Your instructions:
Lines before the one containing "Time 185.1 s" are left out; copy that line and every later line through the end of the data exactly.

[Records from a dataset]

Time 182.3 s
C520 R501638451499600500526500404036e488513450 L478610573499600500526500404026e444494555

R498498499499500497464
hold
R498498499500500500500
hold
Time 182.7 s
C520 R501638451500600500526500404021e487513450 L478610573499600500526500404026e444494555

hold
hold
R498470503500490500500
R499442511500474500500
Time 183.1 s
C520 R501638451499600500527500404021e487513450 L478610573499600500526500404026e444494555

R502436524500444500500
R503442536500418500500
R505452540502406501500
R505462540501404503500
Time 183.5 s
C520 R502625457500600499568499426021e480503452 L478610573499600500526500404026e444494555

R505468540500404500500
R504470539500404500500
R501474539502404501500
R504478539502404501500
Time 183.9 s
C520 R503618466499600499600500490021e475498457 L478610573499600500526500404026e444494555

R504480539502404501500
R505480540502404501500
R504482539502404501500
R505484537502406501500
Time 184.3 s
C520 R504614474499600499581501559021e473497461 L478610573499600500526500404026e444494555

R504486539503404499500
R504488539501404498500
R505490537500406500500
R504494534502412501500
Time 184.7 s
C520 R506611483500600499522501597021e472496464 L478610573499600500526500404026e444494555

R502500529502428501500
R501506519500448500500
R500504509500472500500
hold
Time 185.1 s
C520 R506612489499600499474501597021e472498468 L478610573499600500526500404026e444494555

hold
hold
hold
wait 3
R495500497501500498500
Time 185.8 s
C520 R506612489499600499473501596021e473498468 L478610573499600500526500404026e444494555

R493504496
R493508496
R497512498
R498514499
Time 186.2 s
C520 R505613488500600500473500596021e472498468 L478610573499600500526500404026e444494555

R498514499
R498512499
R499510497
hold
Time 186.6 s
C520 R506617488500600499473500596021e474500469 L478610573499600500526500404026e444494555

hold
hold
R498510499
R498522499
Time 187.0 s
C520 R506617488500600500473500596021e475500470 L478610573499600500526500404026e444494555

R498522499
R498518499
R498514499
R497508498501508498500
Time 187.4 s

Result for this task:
Time 185.1 s
C520 R506612489499600499474501597021e472498468 L478610573499600500526500404026e444494555

hold
hold
hold
wait 3
R495500497501500498500
Time 185.8 s
C520 R506612489499600499473501596021e473498468 L478610573499600500526500404026e444494555

R493504496
R493508496
R497512498
R498514499
Time 186.2 s
C520 R505613488500600500473500596021e472498468 L478610573499600500526500404026e444494555

R498514499
R498512499
R499510497
hold
Time 186.6 s
C520 R506617488500600499473500596021e474500469 L478610573499600500526500404026e444494555

hold
hold
R498510499
R498522499
Time 187.0 s
C520 R506617488500600500473500596021e475500470 L478610573499600500526500404026e444494555

R498522499
R498518499
R498514499
R497508498501508498500
Time 187.4 s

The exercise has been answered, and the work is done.